Saturday, January 17, 2009

A Canadian In Gaza

(crossposted from Canada's World)

Eva Bartlett is a human rights activist with the pro-Palestinian International Solidarity Movement. She is also a Canadian, the daughter of two classical musicians from Fergus, Ontario.

No shrinking violet, Bartlett has spent the past few years trying to help the people of Gaza and the West Bank by volunteering, bringing aid, protesting, and simply bearing witness. She even spent a couple of days in an Israeli jail for helping the residents of a small West Bank town dismantle a barricade that was cutting them off from supplies and medical services.

Today, Bartlett is travelling with ambulance crews in Gaza and reporting what she sees on her blog, titled simply "In Gaza". Nobody could be closer to the human tragedy that is unfolding there than those who courageously collect the wounded and the dead, and she frequently ends up describing the ground-level reality of events that western journalists can only watch from their distant hilltop on the border.

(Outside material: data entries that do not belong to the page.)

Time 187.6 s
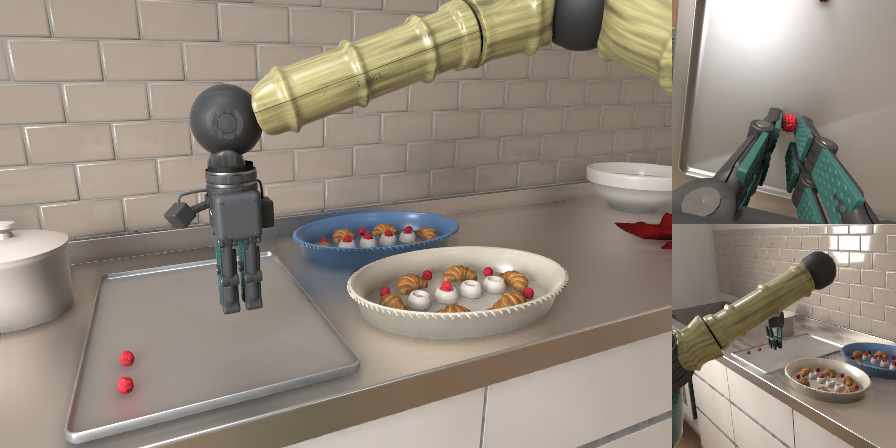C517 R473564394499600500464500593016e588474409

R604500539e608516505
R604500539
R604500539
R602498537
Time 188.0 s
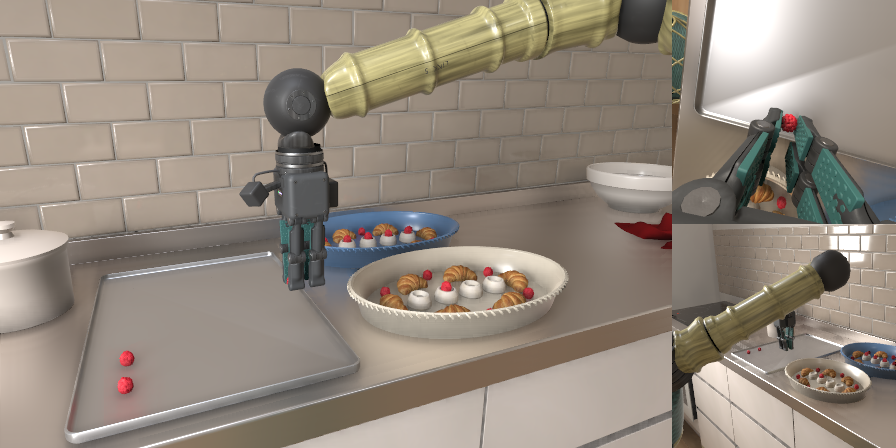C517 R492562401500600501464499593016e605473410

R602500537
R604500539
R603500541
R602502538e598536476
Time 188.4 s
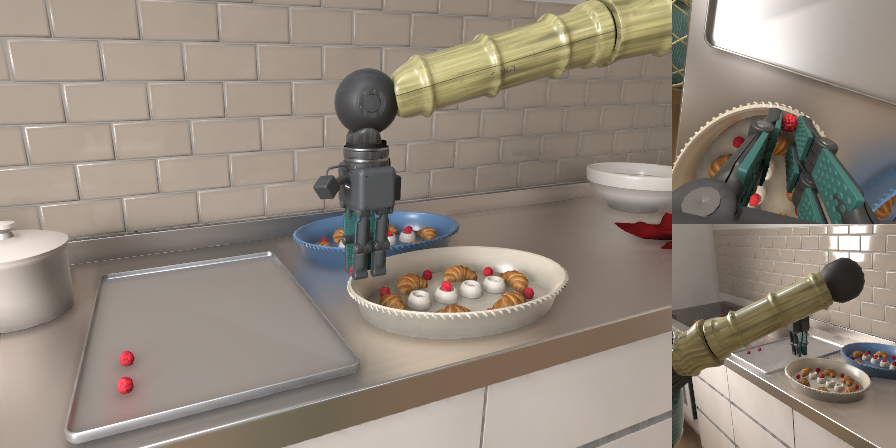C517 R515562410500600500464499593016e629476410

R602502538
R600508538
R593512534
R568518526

As we watch those odd-looking white plumes exploding over Gaza, Bartlett is reporting mysterious cases of caustic smoke inhalation being seen by Red Crescent ambulance drivers in Jabaliya. Days before we heard the story of emaciated children being found next to their dead parents after four days in a bombed-out house, Bartlett was hearing stories about the Israeli Army preventing ambulances from reaching survivors in a house where people had been told to stay (or, possibly, were locked in) and were subsequently bombed.

And all the while, medics she knows and has befriended are being shot at and killed.

medics

I've become so caught up in all this that every time she goes for more than a day between posts I imagine the worst.

There is no shortage of personal accounts and horrific images coming out of Gaza. Sadly, all of these accounts are open to accusations of bias and even outright fabrication because professional journalists (who are assumed to be 'unbiased') have been prevented from entering the region. A few were inside the fence already and are doing what they can, but generally we are left to sort truth from propaganda from the confusing and conflicting stories coming from Israel and from those who are experiencing all this first hand.

Still, sometimes we have to accept the bias of the observer and just look at what they are observing. However they (or we) are interpreting it, it's vital that we have this raw data - both as evidence of what has happened, and as human reality check against the punditry and analysis and political spin.

There are no politics in the back of an ambulance.

ambu

UPDATE: Eva shows us some devastating and unusual looking burns inflicted on one family, and MSNBC has a photo of what is very likely white phosphorous as it rains down on yet another U.N. school.



Oh, and one of the few functioning hospitals in Gaza was shelled and burned. It's been a busy 24 hours.

1 comment:

  1. I have been caught up to. Very grateful to Montreal Simon and Le Daro for their photos and compassion evoking posts.